Stage 2: Discipleship; learning about God and what it means to be a follower of Christ. Becoming connected with Christian community and becoming rooted in the disciplines of the faith.
Stage 3: Serving–The Active Life; the "doing" stage. Becoming involved and actively working for God; serving God and His people. Taking on responsibilities; discovery unique talents and gifts for service to Christ and people.
Stage 4: The Wall and the Journey Inward; the wall and the journey inward are often closely related. The wall is sometimes drawn on either side of Stage 4. It is important to recognize that God brings us to the wall to accomplish his purposes. We may experience the wall as a crisis of faith, as a period of intense darkness, a period of failure, the thought that our "faith is not working," a period of doubt, an inability to fix a situation or ourselves. The inward journey requires that we "let go and let God;" that we wait on God; that we accept God’s purpose of our lives in order to offer His love from our lives. The inward journey is a movement of self-acceptance and Christ-centeredness.
Those who go through the wall and continued the inward journey are willing to commit to whatever it takes to be surrendered to God completely. "We are willing to let God use us in ways God chooses rather than ways we choose. We become clay in the Potter’s hands."
Stage 5–The Journey Outward; a renewal of "doing." But this time the doing is flowing from an inward grounding in Christ and His acceptance, a dependence on His power and Spirit, and a growing freedom from the false motives of pride, avarice, luxury, wrath, gluttony, envy, and sloth (These 7 imperfections were explained by St. John of the Cross).
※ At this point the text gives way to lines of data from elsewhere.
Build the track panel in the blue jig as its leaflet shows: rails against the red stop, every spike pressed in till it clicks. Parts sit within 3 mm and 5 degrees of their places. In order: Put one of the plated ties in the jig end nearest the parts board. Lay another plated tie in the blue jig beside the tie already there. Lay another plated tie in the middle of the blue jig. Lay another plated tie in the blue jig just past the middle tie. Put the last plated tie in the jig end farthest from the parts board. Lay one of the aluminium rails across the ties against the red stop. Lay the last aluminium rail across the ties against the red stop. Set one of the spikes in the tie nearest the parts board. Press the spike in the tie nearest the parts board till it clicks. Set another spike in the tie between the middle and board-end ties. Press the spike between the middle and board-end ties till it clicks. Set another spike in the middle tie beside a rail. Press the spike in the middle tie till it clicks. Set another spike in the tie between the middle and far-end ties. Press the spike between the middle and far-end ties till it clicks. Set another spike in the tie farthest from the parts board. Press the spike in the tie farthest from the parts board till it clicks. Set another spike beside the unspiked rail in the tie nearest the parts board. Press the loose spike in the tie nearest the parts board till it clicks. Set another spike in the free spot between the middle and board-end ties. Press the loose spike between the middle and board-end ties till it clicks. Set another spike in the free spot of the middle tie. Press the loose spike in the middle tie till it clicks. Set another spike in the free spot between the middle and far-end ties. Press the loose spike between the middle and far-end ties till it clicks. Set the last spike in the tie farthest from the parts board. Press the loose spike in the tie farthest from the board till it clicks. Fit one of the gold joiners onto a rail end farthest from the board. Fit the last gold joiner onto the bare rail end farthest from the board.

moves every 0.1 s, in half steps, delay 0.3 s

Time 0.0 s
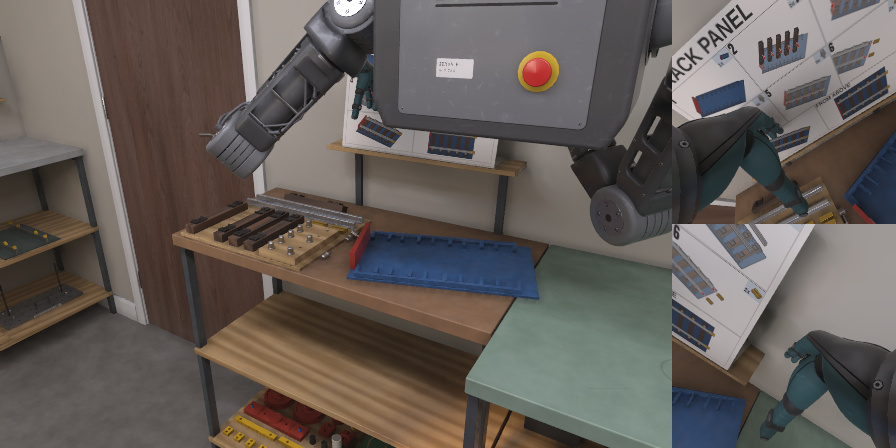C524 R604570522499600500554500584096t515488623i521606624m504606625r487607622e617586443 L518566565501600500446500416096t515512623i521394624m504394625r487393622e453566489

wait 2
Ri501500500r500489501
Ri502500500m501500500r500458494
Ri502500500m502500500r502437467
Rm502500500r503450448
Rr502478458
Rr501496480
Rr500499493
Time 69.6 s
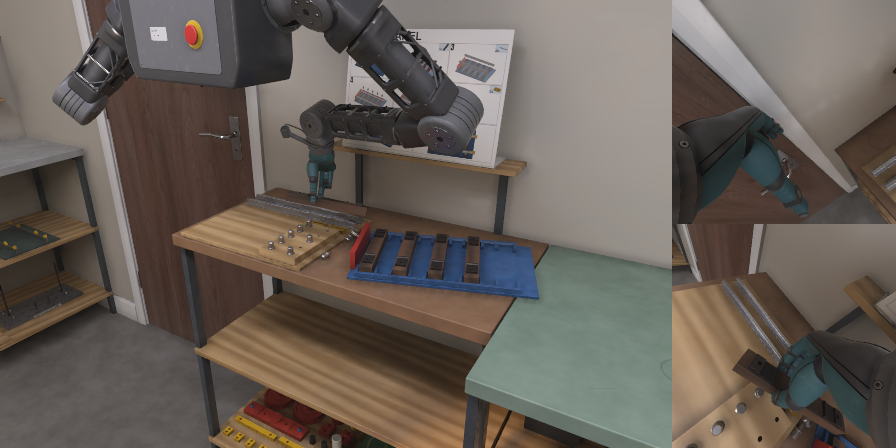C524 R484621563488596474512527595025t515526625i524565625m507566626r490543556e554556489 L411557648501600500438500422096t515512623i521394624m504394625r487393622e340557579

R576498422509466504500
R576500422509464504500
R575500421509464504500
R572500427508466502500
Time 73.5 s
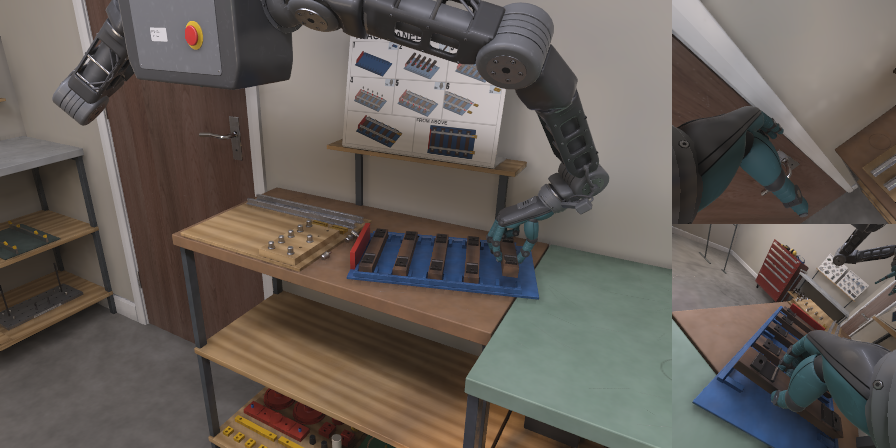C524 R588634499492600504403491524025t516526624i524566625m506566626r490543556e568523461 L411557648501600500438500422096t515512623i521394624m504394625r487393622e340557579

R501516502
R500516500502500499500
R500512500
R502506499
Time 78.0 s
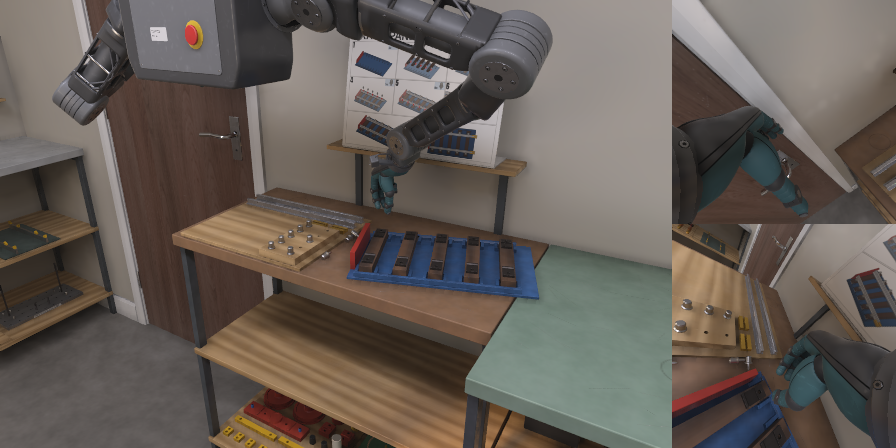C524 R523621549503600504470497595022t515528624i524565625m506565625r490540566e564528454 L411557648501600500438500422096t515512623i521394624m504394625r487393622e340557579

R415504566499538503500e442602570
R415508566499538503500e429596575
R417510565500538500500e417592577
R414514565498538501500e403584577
Stage 6–The continued journey of being transformed by love and being loving. It is the recognition that God keeps seeking to conform us to the image of His Son, to be a loving person fully embraced and occupied by the love of God. With John we could say God’s love has completed us by driving out fear (1 John 4:18). This stage is marked by surrender and obedience to God’s perfect will.
The stages are accompanied by the temptation to remain at each one, especially the first 4, or even to get stuck there because of shame, pain, and a refusal to face the wall. This is helpful wisdom to me, because pastoral ministry is sometimes accompanied by the temptation to "make people’s pain go away." But pastoral ministry is often about accompaning people to the Wall, helping them see Christ’s invitation to go through the pain and darkness, and encouraging them to wait on Him for healing, for understanding and englightenment.
I find that these stages have implications for our spiritual disipleship patterns in community life and even our poverty of genuine worship. I encourage you to first get a taste for the stages in Scazzero’s book, which I have found to be a great read and extremely helpful for pursing maturity in Christ, and then to explore the stages further in The Critical Journey by Janet Hagberg and Robert Guelich.